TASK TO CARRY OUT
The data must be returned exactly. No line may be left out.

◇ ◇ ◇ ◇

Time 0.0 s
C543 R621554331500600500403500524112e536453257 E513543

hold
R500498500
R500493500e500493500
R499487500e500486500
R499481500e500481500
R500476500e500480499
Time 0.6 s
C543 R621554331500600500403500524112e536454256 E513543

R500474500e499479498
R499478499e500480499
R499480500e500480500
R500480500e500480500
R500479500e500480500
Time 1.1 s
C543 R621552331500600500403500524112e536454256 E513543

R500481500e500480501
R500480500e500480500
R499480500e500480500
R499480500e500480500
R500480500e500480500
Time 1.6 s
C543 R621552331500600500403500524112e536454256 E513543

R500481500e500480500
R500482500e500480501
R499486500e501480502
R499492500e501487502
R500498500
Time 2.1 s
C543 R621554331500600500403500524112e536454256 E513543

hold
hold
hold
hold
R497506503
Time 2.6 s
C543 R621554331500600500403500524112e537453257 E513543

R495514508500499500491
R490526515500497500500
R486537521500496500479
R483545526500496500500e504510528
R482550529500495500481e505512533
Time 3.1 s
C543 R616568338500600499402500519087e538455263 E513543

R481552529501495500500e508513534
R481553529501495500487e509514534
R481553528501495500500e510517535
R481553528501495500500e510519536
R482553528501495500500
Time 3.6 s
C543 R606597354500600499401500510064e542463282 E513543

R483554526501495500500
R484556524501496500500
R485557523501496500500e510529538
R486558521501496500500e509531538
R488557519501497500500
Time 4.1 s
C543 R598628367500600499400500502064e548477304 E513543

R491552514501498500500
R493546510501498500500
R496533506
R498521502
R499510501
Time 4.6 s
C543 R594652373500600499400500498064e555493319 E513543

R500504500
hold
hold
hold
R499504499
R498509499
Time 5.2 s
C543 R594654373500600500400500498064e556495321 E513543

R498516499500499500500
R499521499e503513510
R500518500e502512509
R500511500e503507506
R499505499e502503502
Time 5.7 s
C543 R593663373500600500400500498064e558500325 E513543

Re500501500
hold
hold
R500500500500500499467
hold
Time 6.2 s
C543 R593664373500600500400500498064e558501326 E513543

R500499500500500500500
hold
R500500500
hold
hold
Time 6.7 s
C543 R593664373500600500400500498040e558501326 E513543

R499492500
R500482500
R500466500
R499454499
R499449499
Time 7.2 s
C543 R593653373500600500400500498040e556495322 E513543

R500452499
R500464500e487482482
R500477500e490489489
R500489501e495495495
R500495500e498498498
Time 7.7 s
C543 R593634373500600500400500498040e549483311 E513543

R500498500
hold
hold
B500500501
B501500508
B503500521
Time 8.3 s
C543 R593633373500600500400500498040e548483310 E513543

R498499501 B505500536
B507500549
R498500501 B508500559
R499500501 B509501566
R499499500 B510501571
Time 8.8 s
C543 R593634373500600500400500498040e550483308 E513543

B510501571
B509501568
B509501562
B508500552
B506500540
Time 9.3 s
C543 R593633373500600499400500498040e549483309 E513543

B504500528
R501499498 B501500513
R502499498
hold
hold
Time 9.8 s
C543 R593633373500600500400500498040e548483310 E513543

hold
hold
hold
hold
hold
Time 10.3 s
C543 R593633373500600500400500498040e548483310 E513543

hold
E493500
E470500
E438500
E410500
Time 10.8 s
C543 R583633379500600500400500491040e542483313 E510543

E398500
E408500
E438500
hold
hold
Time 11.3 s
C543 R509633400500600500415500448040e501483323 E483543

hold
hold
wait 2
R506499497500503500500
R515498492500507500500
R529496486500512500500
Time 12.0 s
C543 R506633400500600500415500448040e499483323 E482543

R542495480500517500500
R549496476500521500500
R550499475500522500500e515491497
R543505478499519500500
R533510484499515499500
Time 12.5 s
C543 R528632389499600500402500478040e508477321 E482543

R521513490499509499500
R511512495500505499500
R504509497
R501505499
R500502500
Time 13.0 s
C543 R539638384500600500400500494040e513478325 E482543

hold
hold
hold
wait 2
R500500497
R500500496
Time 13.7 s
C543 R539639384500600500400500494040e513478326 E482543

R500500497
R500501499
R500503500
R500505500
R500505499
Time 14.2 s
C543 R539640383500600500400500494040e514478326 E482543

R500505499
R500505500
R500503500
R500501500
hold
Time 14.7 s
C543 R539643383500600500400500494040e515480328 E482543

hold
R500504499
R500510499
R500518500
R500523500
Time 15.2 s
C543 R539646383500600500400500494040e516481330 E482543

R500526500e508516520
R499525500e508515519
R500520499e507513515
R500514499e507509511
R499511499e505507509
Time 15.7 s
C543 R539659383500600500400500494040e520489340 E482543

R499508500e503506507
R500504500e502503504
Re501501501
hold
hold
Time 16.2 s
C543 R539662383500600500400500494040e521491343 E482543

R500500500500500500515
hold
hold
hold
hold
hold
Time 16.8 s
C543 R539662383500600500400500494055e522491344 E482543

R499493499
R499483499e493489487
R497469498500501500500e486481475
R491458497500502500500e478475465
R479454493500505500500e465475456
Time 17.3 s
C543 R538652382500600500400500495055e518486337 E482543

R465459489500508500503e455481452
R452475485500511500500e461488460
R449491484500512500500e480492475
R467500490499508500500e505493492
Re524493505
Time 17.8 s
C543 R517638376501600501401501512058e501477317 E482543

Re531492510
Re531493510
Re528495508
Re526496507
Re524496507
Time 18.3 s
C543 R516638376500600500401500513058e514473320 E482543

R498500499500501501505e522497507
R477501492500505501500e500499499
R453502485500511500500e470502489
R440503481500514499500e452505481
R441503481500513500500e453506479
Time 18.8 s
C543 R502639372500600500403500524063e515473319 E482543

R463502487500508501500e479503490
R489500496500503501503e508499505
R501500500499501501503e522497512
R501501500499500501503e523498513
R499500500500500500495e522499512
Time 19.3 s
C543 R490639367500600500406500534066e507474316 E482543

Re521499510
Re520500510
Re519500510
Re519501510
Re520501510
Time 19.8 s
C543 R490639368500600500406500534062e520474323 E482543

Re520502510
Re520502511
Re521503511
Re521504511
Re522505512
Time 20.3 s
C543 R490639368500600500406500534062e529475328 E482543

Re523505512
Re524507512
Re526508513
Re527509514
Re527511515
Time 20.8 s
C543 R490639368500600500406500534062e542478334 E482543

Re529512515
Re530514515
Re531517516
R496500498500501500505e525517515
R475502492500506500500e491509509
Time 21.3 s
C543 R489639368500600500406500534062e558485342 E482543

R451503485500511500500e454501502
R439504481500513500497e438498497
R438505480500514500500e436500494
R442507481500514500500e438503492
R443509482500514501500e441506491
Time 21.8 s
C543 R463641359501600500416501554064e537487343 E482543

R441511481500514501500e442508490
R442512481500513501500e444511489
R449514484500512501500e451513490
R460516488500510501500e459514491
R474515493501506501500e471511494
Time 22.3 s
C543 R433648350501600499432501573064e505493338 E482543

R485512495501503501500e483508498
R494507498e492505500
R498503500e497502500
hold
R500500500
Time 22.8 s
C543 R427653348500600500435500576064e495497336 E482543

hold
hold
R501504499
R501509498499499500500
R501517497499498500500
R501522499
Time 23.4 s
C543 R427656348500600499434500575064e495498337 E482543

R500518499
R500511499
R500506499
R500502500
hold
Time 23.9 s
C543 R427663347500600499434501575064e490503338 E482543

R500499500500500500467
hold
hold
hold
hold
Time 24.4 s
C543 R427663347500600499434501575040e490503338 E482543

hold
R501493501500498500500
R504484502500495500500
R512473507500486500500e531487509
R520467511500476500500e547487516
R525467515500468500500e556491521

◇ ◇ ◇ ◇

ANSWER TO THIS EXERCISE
Time 0.0 s
C543 R621554331500600500403500524112e536453257 E513543

hold
R500498500
R500493500e500493500
R499487500e500486500
R499481500e500481500
R500476500e500480499
Time 0.6 s
C543 R621554331500600500403500524112e536454256 E513543

R500474500e499479498
R499478499e500480499
R499480500e500480500
R500480500e500480500
R500479500e500480500
Time 1.1 s
C543 R621552331500600500403500524112e536454256 E513543

R500481500e500480501
R500480500e500480500
R499480500e500480500
R499480500e500480500
R500480500e500480500
Time 1.6 s
C543 R621552331500600500403500524112e536454256 E513543

R500481500e500480500
R500482500e500480501
R499486500e501480502
R499492500e501487502
R500498500
Time 2.1 s
C543 R621554331500600500403500524112e536454256 E513543

hold
hold
hold
hold
R497506503
Time 2.6 s
C543 R621554331500600500403500524112e537453257 E513543

R495514508500499500491
R490526515500497500500
R486537521500496500479
R483545526500496500500e504510528
R482550529500495500481e505512533
Time 3.1 s
C543 R616568338500600499402500519087e538455263 E513543

R481552529501495500500e508513534
R481553529501495500487e509514534
R481553528501495500500e510517535
R481553528501495500500e510519536
R482553528501495500500
Time 3.6 s
C543 R606597354500600499401500510064e542463282 E513543

R483554526501495500500
R484556524501496500500
R485557523501496500500e510529538
R486558521501496500500e509531538
R488557519501497500500
Time 4.1 s
C543 R598628367500600499400500502064e548477304 E513543

R491552514501498500500
R493546510501498500500
R496533506
R498521502
R499510501
Time 4.6 s
C543 R594652373500600499400500498064e555493319 E513543

R500504500
hold
hold
hold
R499504499
R498509499
Time 5.2 s
C543 R594654373500600500400500498064e556495321 E513543

R498516499500499500500
R499521499e503513510
R500518500e502512509
R500511500e503507506
R499505499e502503502
Time 5.7 s
C543 R593663373500600500400500498064e558500325 E513543

Re500501500
hold
hold
R500500500500500499467
hold
Time 6.2 s
C543 R593664373500600500400500498064e558501326 E513543

R500499500500500500500
hold
R500500500
hold
hold
Time 6.7 s
C543 R593664373500600500400500498040e558501326 E513543

R499492500
R500482500
R500466500
R499454499
R499449499
Time 7.2 s
C543 R593653373500600500400500498040e556495322 E513543

R500452499
R500464500e487482482
R500477500e490489489
R500489501e495495495
R500495500e498498498
Time 7.7 s
C543 R593634373500600500400500498040e549483311 E513543

R500498500
hold
hold
B500500501
B501500508
B503500521
Time 8.3 s
C543 R593633373500600500400500498040e548483310 E513543

R498499501 B505500536
B507500549
R498500501 B508500559
R499500501 B509501566
R499499500 B510501571
Time 8.8 s
C543 R593634373500600500400500498040e550483308 E513543

B510501571
B509501568
B509501562
B508500552
B506500540
Time 9.3 s
C543 R593633373500600499400500498040e549483309 E513543

B504500528
R501499498 B501500513
R502499498
hold
hold
Time 9.8 s
C543 R593633373500600500400500498040e548483310 E513543

hold
hold
hold
hold
hold
Time 10.3 s
C543 R593633373500600500400500498040e548483310 E513543

hold
E493500
E470500
E438500
E410500
Time 10.8 s
C543 R583633379500600500400500491040e542483313 E510543

E398500
E408500
E438500
hold
hold
Time 11.3 s
C543 R509633400500600500415500448040e501483323 E483543

hold
hold
wait 2
R506499497500503500500
R515498492500507500500
R529496486500512500500
Time 12.0 s
C543 R506633400500600500415500448040e499483323 E482543

R542495480500517500500
R549496476500521500500
R550499475500522500500e515491497
R543505478499519500500
R533510484499515499500
Time 12.5 s
C543 R528632389499600500402500478040e508477321 E482543

R521513490499509499500
R511512495500505499500
R504509497
R501505499
R500502500
Time 13.0 s
C543 R539638384500600500400500494040e513478325 E482543

hold
hold
hold
wait 2
R500500497
R500500496
Time 13.7 s
C543 R539639384500600500400500494040e513478326 E482543

R500500497
R500501499
R500503500
R500505500
R500505499
Time 14.2 s
C543 R539640383500600500400500494040e514478326 E482543

R500505499
R500505500
R500503500
R500501500
hold
Time 14.7 s
C543 R539643383500600500400500494040e515480328 E482543

hold
R500504499
R500510499
R500518500
R500523500
Time 15.2 s
C543 R539646383500600500400500494040e516481330 E482543

R500526500e508516520
R499525500e508515519
R500520499e507513515
R500514499e507509511
R499511499e505507509
Time 15.7 s
C543 R539659383500600500400500494040e520489340 E482543

R499508500e503506507
R500504500e502503504
Re501501501
hold
hold
Time 16.2 s
C543 R539662383500600500400500494040e521491343 E482543

R500500500500500500515
hold
hold
hold
hold
hold
Time 16.8 s
C543 R539662383500600500400500494055e522491344 E482543

R499493499
R499483499e493489487
R497469498500501500500e486481475
R491458497500502500500e478475465
R479454493500505500500e465475456
Time 17.3 s
C543 R538652382500600500400500495055e518486337 E482543

R465459489500508500503e455481452
R452475485500511500500e461488460
R449491484500512500500e480492475
R467500490499508500500e505493492
Re524493505
Time 17.8 s
C543 R517638376501600501401501512058e501477317 E482543

Re531492510
Re531493510
Re528495508
Re526496507
Re524496507
Time 18.3 s
C543 R516638376500600500401500513058e514473320 E482543

R498500499500501501505e522497507
R477501492500505501500e500499499
R453502485500511500500e470502489
R440503481500514499500e452505481
R441503481500513500500e453506479
Time 18.8 s
C543 R502639372500600500403500524063e515473319 E482543

R463502487500508501500e479503490
R489500496500503501503e508499505
R501500500499501501503e522497512
R501501500499500501503e523498513
R499500500500500500495e522499512
Time 19.3 s
C543 R490639367500600500406500534066e507474316 E482543

Re521499510
Re520500510
Re519500510
Re519501510
Re520501510
Time 19.8 s
C543 R490639368500600500406500534062e520474323 E482543

Re520502510
Re520502511
Re521503511
Re521504511
Re522505512
Time 20.3 s
C543 R490639368500600500406500534062e529475328 E482543

Re523505512
Re524507512
Re526508513
Re527509514
Re527511515
Time 20.8 s
C543 R490639368500600500406500534062e542478334 E482543

Re529512515
Re530514515
Re531517516
R496500498500501500505e525517515
R475502492500506500500e491509509
Time 21.3 s
C543 R489639368500600500406500534062e558485342 E482543

R451503485500511500500e454501502
R439504481500513500497e438498497
R438505480500514500500e436500494
R442507481500514500500e438503492
R443509482500514501500e441506491
Time 21.8 s
C543 R463641359501600500416501554064e537487343 E482543

R441511481500514501500e442508490
R442512481500513501500e444511489
R449514484500512501500e451513490
R460516488500510501500e459514491
R474515493501506501500e471511494
Time 22.3 s
C543 R433648350501600499432501573064e505493338 E482543

R485512495501503501500e483508498
R494507498e492505500
R498503500e497502500
hold
R500500500
Time 22.8 s
C543 R427653348500600500435500576064e495497336 E482543

hold
hold
R501504499
R501509498499499500500
R501517497499498500500
R501522499
Time 23.4 s
C543 R427656348500600499434500575064e495498337 E482543

R500518499
R500511499
R500506499
R500502500
hold
Time 23.9 s
C543 R427663347500600499434501575064e490503338 E482543

R500499500500500500467
hold
hold
hold
hold
Time 24.4 s
C543 R427663347500600499434501575040e490503338 E482543

hold
R501493501500498500500
R504484502500495500500
R512473507500486500500e531487509
R520467511500476500500e547487516
R525467515500468500500e556491521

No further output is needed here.